1
votes

I'm having trouble using a multiline Azure Key Vault value inside an Azure Release Pipeline...

I put a multiline value (RSA private key) into Azure Key Vault using the CLI:

az keyvault secret set --vault-name "vault" --name "secret" --file "pk.pem"

This works and I can see the multiline secret in the portal.

Locally using CLI I can also do:

pk=$(az keyvault secret show \
--name "ssh-private-key" \
--vault-name $vault \
--query "value")

This returns a somewhat crappy value (yes including the double quotes):

"-----BEGIN RSA PRIVATE KEY-----\nMIIG4wIBAA .... JtpyW\n-----END RSA PRIVATE KEY-----\n"
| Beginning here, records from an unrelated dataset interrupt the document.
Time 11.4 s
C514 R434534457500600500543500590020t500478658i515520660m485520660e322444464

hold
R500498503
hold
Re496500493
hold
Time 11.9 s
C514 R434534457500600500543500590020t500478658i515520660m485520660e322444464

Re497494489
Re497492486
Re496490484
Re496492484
I can manage to work with this and send the value to a file like so:

pk="${pk%\"}" #remove first quote
pk="${pk#\"}" #remove last quote


echo $pk | sed 's|\\n|\n|g' | # replace with actual newlines
while IFS= read -r line; do   # loop through lines
  echo "$line" >> pk.pem      # write to file per line
done

This works and I can login to my server using ssh -i pk.pem user@server


But when running the same script in the Azure Devops Release pipeline (also using Bash on a Linux agent) the exact same script fails... I'm also having trouble inspecting the actual value as the log masks all values related to the secret...
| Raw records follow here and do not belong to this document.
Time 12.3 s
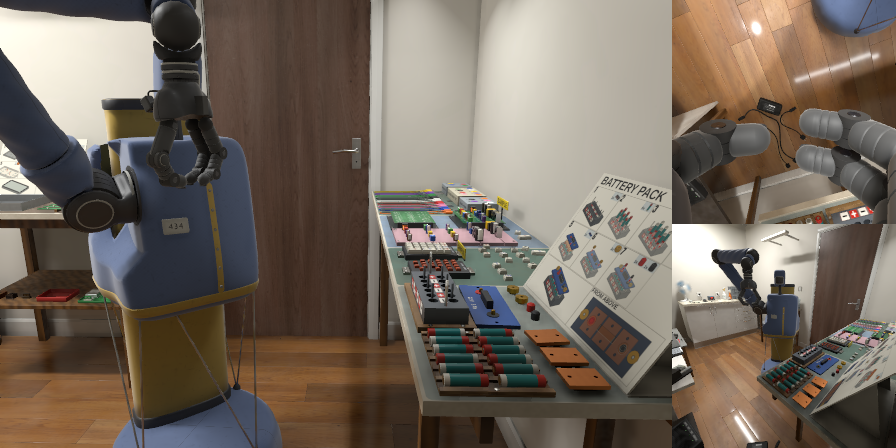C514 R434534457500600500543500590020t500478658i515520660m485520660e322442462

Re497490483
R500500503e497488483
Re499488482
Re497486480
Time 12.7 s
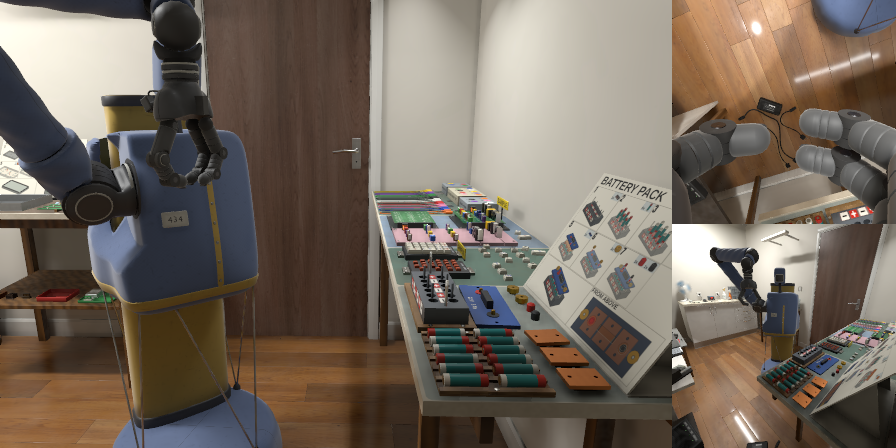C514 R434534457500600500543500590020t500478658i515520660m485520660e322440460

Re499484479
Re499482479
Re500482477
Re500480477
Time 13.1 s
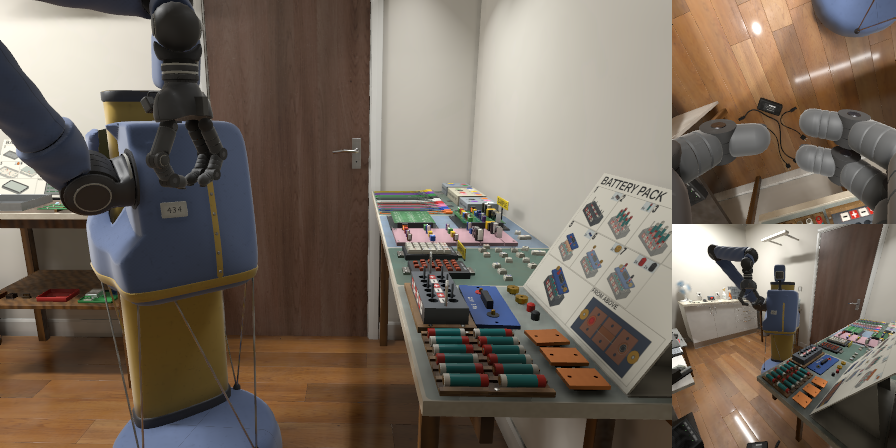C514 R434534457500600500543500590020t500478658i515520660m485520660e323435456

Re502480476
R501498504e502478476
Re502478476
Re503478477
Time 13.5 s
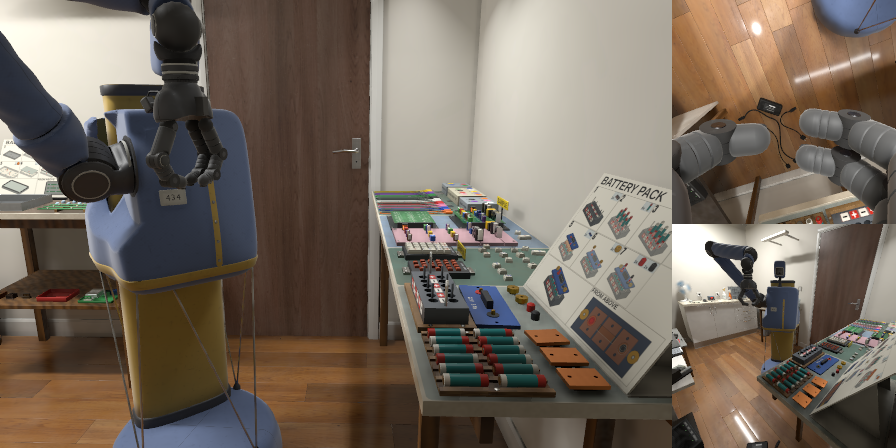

Azure Devops Release Pipeline

Any guide on how to debug or work with actually reading multiline values instead of just storing them would be hugely appreciated!

1

1 Answers

1
votes

Here is a troubleshooting advice:

The error "Host key verification failed." doesn't just occur when the key is incorrect. Most of the time, it doesn't refer to your key.

So I recommend you firstly try the connection with a simple value to see if it works on Azure DevOps.

What's more, maybe an SSH service connection can help you with what you're doing. Go to Project Settings -> Service connections -> Create service connection -> SSH to create one.